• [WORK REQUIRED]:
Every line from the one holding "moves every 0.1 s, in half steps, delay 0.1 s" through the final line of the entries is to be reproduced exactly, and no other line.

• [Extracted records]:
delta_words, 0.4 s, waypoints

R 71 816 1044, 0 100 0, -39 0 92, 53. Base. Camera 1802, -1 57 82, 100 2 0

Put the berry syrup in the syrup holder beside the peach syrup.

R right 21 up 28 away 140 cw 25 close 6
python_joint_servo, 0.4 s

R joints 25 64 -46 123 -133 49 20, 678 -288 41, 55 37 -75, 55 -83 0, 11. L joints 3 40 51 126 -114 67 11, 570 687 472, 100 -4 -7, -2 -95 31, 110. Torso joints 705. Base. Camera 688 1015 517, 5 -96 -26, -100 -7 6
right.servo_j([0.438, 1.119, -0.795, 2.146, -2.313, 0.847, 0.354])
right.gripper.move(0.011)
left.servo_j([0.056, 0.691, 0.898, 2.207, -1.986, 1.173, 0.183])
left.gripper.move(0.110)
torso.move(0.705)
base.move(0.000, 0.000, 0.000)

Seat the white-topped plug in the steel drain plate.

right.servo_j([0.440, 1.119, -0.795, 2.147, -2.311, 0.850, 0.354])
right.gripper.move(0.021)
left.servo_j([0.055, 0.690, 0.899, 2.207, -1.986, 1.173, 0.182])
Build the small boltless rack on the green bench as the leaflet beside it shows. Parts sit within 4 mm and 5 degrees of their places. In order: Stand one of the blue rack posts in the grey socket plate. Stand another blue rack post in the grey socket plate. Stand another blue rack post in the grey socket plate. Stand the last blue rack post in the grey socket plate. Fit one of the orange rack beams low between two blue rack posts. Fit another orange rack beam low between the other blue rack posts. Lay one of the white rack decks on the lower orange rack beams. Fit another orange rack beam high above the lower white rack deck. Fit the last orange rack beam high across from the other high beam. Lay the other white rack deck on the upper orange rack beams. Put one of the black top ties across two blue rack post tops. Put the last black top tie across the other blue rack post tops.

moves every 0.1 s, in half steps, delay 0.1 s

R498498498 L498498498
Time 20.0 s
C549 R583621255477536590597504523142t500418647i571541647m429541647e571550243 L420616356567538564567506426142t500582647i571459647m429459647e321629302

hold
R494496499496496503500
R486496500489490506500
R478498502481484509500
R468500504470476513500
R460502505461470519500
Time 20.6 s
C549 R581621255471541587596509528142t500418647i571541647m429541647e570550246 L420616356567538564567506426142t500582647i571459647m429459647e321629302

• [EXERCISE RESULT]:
moves every 0.1 s, in half steps, delay 0.1 s

R498498498 L498498498
Time 20.0 s
C549 R583621255477536590597504523142t500418647i571541647m429541647e571550243 L420616356567538564567506426142t500582647i571459647m429459647e321629302

hold
R494496499496496503500
R486496500489490506500
R478498502481484509500
R468500504470476513500
R460502505461470519500
Time 20.6 s
C549 R581621255471541587596509528142t500418647i571541647m429541647e570550246 L420616356567538564567506426142t500582647i571459647m429459647e321629302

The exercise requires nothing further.